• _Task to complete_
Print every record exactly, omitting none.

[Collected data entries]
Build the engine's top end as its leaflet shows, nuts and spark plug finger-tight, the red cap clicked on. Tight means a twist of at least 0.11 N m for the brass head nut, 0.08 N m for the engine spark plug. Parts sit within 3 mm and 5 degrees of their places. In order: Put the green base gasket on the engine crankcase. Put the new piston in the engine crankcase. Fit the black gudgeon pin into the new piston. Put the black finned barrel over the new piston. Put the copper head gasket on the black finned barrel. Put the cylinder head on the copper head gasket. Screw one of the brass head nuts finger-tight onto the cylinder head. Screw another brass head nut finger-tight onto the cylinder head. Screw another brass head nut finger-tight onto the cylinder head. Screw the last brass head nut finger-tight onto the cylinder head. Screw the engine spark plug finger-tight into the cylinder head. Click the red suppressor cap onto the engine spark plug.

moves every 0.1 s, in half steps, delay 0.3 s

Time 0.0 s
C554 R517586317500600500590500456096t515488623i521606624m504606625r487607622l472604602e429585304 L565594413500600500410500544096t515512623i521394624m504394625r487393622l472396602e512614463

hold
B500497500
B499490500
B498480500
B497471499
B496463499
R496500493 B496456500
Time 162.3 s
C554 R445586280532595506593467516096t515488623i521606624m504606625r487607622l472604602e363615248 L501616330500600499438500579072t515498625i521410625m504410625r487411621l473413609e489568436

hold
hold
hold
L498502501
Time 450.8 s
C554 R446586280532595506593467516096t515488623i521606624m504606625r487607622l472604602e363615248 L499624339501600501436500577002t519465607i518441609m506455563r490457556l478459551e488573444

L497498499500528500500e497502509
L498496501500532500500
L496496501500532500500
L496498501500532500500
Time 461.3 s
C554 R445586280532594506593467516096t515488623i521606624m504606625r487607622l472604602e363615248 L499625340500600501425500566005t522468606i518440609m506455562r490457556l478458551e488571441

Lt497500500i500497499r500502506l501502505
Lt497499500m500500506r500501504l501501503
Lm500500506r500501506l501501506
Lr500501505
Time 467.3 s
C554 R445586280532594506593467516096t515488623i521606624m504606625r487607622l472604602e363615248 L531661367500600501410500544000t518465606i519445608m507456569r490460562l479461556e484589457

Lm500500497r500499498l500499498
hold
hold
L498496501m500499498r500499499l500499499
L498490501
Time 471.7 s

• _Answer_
Build the engine's top end as its leaflet shows, nuts and spark plug finger-tight, the red cap clicked on. Tight means a twist of at least 0.11 N m for the brass head nut, 0.08 N m for the engine spark plug. Parts sit within 3 mm and 5 degrees of their places. In order: Put the green base gasket on the engine crankcase. Put the new piston in the engine crankcase. Fit the black gudgeon pin into the new piston. Put the black finned barrel over the new piston. Put the copper head gasket on the black finned barrel. Put the cylinder head on the copper head gasket. Screw one of the brass head nuts finger-tight onto the cylinder head. Screw another brass head nut finger-tight onto the cylinder head. Screw another brass head nut finger-tight onto the cylinder head. Screw the last brass head nut finger-tight onto the cylinder head. Screw the engine spark plug finger-tight into the cylinder head. Click the red suppressor cap onto the engine spark plug.

moves every 0.1 s, in half steps, delay 0.3 s

Time 0.0 s
C554 R517586317500600500590500456096t515488623i521606624m504606625r487607622l472604602e429585304 L565594413500600500410500544096t515512623i521394624m504394625r487393622l472396602e512614463

hold
B500497500
B499490500
B498480500
B497471499
B496463499
R496500493 B496456500
Time 162.3 s
C554 R445586280532595506593467516096t515488623i521606624m504606625r487607622l472604602e363615248 L501616330500600499438500579072t515498625i521410625m504410625r487411621l473413609e489568436

hold
hold
hold
L498502501
Time 450.8 s
C554 R446586280532595506593467516096t515488623i521606624m504606625r487607622l472604602e363615248 L499624339501600501436500577002t519465607i518441609m506455563r490457556l478459551e488573444

L497498499500528500500e497502509
L498496501500532500500
L496496501500532500500
L496498501500532500500
Time 461.3 s
C554 R445586280532594506593467516096t515488623i521606624m504606625r487607622l472604602e363615248 L499625340500600501425500566005t522468606i518440609m506455562r490457556l478458551e488571441

Lt497500500i500497499r500502506l501502505
Lt497499500m500500506r500501504l501501503
Lm500500506r500501506l501501506
Lr500501505
Time 467.3 s
C554 R445586280532594506593467516096t515488623i521606624m504606625r487607622l472604602e363615248 L531661367500600501410500544000t518465606i519445608m507456569r490460562l479461556e484589457

Lm500500497r500499498l500499498
hold
hold
L498496501m500499498r500499499l500499499
L498490501
Time 471.7 s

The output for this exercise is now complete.